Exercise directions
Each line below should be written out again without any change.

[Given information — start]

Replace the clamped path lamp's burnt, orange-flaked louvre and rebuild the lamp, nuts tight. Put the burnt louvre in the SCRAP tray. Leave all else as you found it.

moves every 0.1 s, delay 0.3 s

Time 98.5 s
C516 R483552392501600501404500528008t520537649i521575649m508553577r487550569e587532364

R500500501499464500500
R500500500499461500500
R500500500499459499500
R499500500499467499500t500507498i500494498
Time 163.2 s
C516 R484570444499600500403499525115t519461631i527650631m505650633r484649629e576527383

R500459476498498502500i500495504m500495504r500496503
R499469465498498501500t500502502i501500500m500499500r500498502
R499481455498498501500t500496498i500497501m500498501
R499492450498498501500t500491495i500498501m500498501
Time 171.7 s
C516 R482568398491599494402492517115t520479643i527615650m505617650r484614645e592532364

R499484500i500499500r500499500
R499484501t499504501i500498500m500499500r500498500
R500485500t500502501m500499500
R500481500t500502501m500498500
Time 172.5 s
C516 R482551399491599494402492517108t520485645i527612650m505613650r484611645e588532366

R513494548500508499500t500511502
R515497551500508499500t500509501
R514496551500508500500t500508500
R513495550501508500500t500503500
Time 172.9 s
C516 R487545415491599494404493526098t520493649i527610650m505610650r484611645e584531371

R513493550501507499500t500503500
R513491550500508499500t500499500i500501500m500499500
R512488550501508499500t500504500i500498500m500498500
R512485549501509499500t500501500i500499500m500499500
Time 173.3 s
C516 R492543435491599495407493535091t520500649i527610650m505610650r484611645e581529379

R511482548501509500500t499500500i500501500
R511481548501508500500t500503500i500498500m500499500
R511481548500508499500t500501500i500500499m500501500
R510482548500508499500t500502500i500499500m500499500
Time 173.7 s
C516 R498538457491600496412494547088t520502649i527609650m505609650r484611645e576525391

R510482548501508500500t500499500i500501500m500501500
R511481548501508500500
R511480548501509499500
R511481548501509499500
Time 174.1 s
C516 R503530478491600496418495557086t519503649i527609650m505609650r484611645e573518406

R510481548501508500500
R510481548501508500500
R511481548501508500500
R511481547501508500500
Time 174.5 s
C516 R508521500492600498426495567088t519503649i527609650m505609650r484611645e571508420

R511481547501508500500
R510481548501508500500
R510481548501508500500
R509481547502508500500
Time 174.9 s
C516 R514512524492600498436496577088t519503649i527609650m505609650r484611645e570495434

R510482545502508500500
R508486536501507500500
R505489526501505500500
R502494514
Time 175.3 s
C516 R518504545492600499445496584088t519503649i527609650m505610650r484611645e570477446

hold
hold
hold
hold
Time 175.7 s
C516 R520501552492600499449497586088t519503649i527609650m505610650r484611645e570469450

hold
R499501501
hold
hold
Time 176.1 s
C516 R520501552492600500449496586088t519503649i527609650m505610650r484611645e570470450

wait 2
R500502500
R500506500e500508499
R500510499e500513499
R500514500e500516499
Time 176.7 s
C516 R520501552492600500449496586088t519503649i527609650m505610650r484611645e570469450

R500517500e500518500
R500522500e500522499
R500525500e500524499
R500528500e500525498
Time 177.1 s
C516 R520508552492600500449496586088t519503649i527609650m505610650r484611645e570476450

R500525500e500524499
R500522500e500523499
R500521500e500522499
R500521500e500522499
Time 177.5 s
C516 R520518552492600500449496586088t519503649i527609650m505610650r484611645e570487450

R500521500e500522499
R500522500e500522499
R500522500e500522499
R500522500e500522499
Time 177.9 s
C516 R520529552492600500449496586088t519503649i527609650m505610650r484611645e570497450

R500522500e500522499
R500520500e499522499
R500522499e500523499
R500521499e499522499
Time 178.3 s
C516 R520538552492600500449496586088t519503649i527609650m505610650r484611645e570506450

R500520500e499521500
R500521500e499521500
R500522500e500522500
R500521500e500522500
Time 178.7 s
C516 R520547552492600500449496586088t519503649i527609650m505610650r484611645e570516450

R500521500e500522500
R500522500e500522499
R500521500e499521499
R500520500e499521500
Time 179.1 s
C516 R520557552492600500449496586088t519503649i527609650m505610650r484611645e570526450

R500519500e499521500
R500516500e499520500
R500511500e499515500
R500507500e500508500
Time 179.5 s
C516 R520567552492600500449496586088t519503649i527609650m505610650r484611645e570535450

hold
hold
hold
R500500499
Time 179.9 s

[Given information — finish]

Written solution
Replace the clamped path lamp's burnt, orange-flaked louvre and rebuild the lamp, nuts tight. Put the burnt louvre in the SCRAP tray. Leave all else as you found it.

moves every 0.1 s, delay 0.3 s

Time 98.5 s
C516 R483552392501600501404500528008t520537649i521575649m508553577r487550569e587532364

R500500501499464500500
R500500500499461500500
R500500500499459499500
R499500500499467499500t500507498i500494498
Time 163.2 s
C516 R484570444499600500403499525115t519461631i527650631m505650633r484649629e576527383

R500459476498498502500i500495504m500495504r500496503
R499469465498498501500t500502502i501500500m500499500r500498502
R499481455498498501500t500496498i500497501m500498501
R499492450498498501500t500491495i500498501m500498501
Time 171.7 s
C516 R482568398491599494402492517115t520479643i527615650m505617650r484614645e592532364

R499484500i500499500r500499500
R499484501t499504501i500498500m500499500r500498500
R500485500t500502501m500499500
R500481500t500502501m500498500
Time 172.5 s
C516 R482551399491599494402492517108t520485645i527612650m505613650r484611645e588532366

R513494548500508499500t500511502
R515497551500508499500t500509501
R514496551500508500500t500508500
R513495550501508500500t500503500
Time 172.9 s
C516 R487545415491599494404493526098t520493649i527610650m505610650r484611645e584531371

R513493550501507499500t500503500
R513491550500508499500t500499500i500501500m500499500
R512488550501508499500t500504500i500498500m500498500
R512485549501509499500t500501500i500499500m500499500
Time 173.3 s
C516 R492543435491599495407493535091t520500649i527610650m505610650r484611645e581529379

R511482548501509500500t499500500i500501500
R511481548501508500500t500503500i500498500m500499500
R511481548500508499500t500501500i500500499m500501500
R510482548500508499500t500502500i500499500m500499500
Time 173.7 s
C516 R498538457491600496412494547088t520502649i527609650m505609650r484611645e576525391

R510482548501508500500t500499500i500501500m500501500
R511481548501508500500
R511480548501509499500
R511481548501509499500
Time 174.1 s
C516 R503530478491600496418495557086t519503649i527609650m505609650r484611645e573518406

R510481548501508500500
R510481548501508500500
R511481548501508500500
R511481547501508500500
Time 174.5 s
C516 R508521500492600498426495567088t519503649i527609650m505609650r484611645e571508420

R511481547501508500500
R510481548501508500500
R510481548501508500500
R509481547502508500500
Time 174.9 s
C516 R514512524492600498436496577088t519503649i527609650m505609650r484611645e570495434

R510482545502508500500
R508486536501507500500
R505489526501505500500
R502494514
Time 175.3 s
C516 R518504545492600499445496584088t519503649i527609650m505610650r484611645e570477446

hold
hold
hold
hold
Time 175.7 s
C516 R520501552492600499449497586088t519503649i527609650m505610650r484611645e570469450

hold
R499501501
hold
hold
Time 176.1 s
C516 R520501552492600500449496586088t519503649i527609650m505610650r484611645e570470450

wait 2
R500502500
R500506500e500508499
R500510499e500513499
R500514500e500516499
Time 176.7 s
C516 R520501552492600500449496586088t519503649i527609650m505610650r484611645e570469450

R500517500e500518500
R500522500e500522499
R500525500e500524499
R500528500e500525498
Time 177.1 s
C516 R520508552492600500449496586088t519503649i527609650m505610650r484611645e570476450

R500525500e500524499
R500522500e500523499
R500521500e500522499
R500521500e500522499
Time 177.5 s
C516 R520518552492600500449496586088t519503649i527609650m505610650r484611645e570487450

R500521500e500522499
R500522500e500522499
R500522500e500522499
R500522500e500522499
Time 177.9 s
C516 R520529552492600500449496586088t519503649i527609650m505610650r484611645e570497450

R500522500e500522499
R500520500e499522499
R500522499e500523499
R500521499e499522499
Time 178.3 s
C516 R520538552492600500449496586088t519503649i527609650m505610650r484611645e570506450

R500520500e499521500
R500521500e499521500
R500522500e500522500
R500521500e500522500
Time 178.7 s
C516 R520547552492600500449496586088t519503649i527609650m505610650r484611645e570516450

R500521500e500522500
R500522500e500522499
R500521500e499521499
R500520500e499521500
Time 179.1 s
C516 R520557552492600500449496586088t519503649i527609650m505610650r484611645e570526450

R500519500e499521500
R500516500e499520500
R500511500e499515500
R500507500e500508500
Time 179.5 s
C516 R520567552492600500449496586088t519503649i527609650m505610650r484611645e570535450

hold
hold
hold
R500500499
Time 179.9 s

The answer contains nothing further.